What is a PN Junction?

If a piece of intrinsic silicon is doped so that part is n-type and the other part is p-type, a pn junction forms at the boundary between the two regions and a diode is created, as in Fig. 12.

Figure 12: PN junction formation showing the majority and minority carriers.

The p region has many holes and a few thermally generated free electrons. The n region has many free electrons and a few thermally generated holes.

The PN Junction

Formation of the Depletion Region

  • Before the pn junction is formed, note that there are as many electrons as protons in the n-type or p-type material, making the material neutral.
  • At the instant of the pn junction formation, the free electrons near the junction in the n region begin to diffuse across the junction into the p region where they combine with holes near the junction, as shown in Fig 13.

Figure 13: Formation of the depletion region.
  • The n region loses free electrons as they diffuse across the junction, creating a layer of positive charges near the junction. Then the p region loses holes as the electrons and holes combine, creating a layer of negative charges near the junction.
  • The two layers of charges form the depletion region; the region near the pn junction depleted of carriers due to diffusion across the junction.

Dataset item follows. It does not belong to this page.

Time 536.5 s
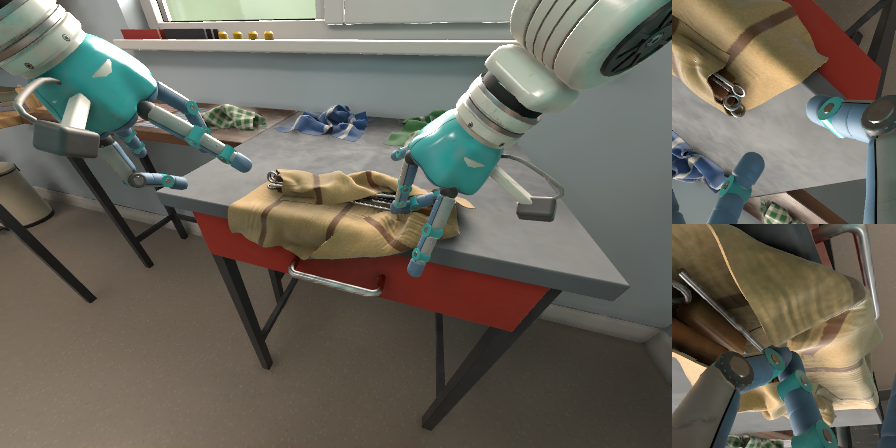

  • After the surge of electrons across the pn junction, the depletion region will expand to a point where the total negative charge in the depletion region repels diffusion of electrons into the p region and the diffusion stops.

  • The depletion region acts as a barrier to the further movement of electrons across the junction.

The PN Junction

Energy Diagrams of the PN Junction and Depletion Region

  • Trivalent impurities exert lower forces on the outer-shell electrons than the pentavalent impurities.
  • The lower forces in p-type materials mean that the electron orbits are slightly larger and hence have greater energy than the electron orbits in the n-type materials.

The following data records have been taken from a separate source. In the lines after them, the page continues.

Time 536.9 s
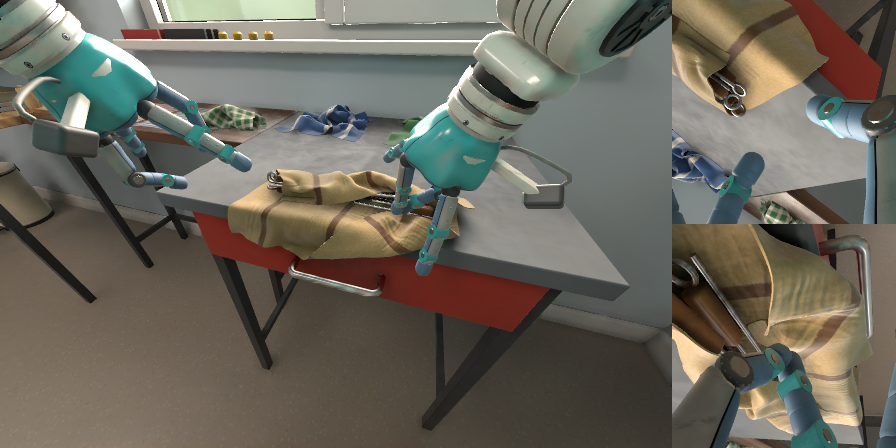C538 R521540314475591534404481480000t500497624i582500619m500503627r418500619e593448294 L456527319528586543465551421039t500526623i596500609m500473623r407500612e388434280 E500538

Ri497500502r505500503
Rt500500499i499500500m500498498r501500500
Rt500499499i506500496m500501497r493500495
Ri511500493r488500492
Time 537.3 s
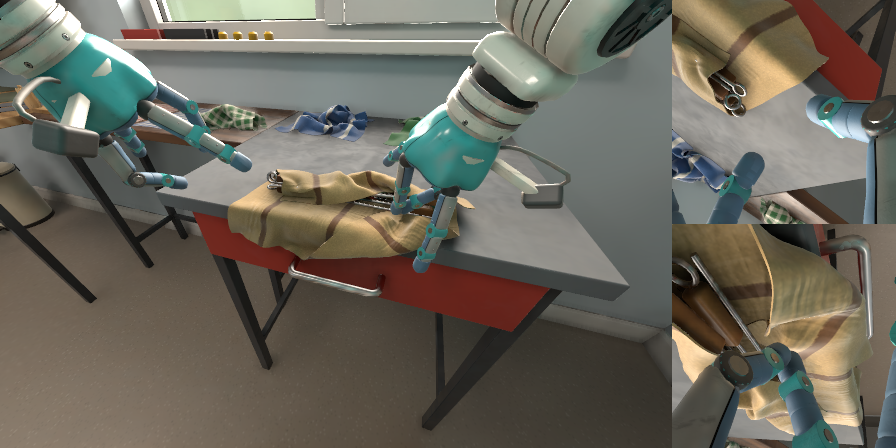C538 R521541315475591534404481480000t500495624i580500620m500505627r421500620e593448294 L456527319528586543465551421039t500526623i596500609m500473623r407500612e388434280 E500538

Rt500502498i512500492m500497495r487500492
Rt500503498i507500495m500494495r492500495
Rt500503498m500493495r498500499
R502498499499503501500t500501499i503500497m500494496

  • An energy diagram for a pn junction at the instant of formation is shown in Fig. 14.

Figure 14: Energy diagram at the instant of junction formation
  • The valence and conduction bands in the n region are at lower energy levels than those in the p region, but there is a significant amount of overlapping.

  • The free electrons in the n region in the upper part of the conduction band can easily diffuse across the junction (even with no energy gain) and temporarily become free electrons in the lower part of the p-region conduction band.

  • After crossing the junction, the electrons quickly lose energy and fall into the holes in the p-region valence band.

  • As diffusion continues, the depletion region forms and the energy level of the n-region conduction band decreases due to the loss of higher-energy electrons that have diffused to the p region.

  • Soon, there are no electrons left in the n-region conduction band with enough energy to get across to the p-region, as indicated by the alignment of the top of the n-region and the bottom of the p-region conduction band in Fig. 15.

Figure 15: Energy diagram at equilibrium
  • At this point, the junction is at equilibrium; and the depletion region is complete because diffusion has ceased.

  • The energy gradient across the depletion region acts as an “energy hill” that an n-region electron must climb to get to the p region.

  • As the energy level of the n-region conduction band has shifted downward, the energy level of the valence band has also shifted downward.

  • It still takes the same amount of energy for a valence electron to become a free electron. The energy gap between the valence band and the conduction band remains the same.

The PN Junction

Barrier Potential

  • The potential difference of the electric field across the depletion region is the amount of voltage required to move electrons through the electric field. This potential difference is called the barrier potential, expressed in volts.
  • The barrier potential of a pn junction depends on several factors, including the type of semiconductive material, the amount of doping, and the temperature.

  • The typical barrier potential is approximately 0.7 V for silicon and 0.3 V for germanium at 25 oC.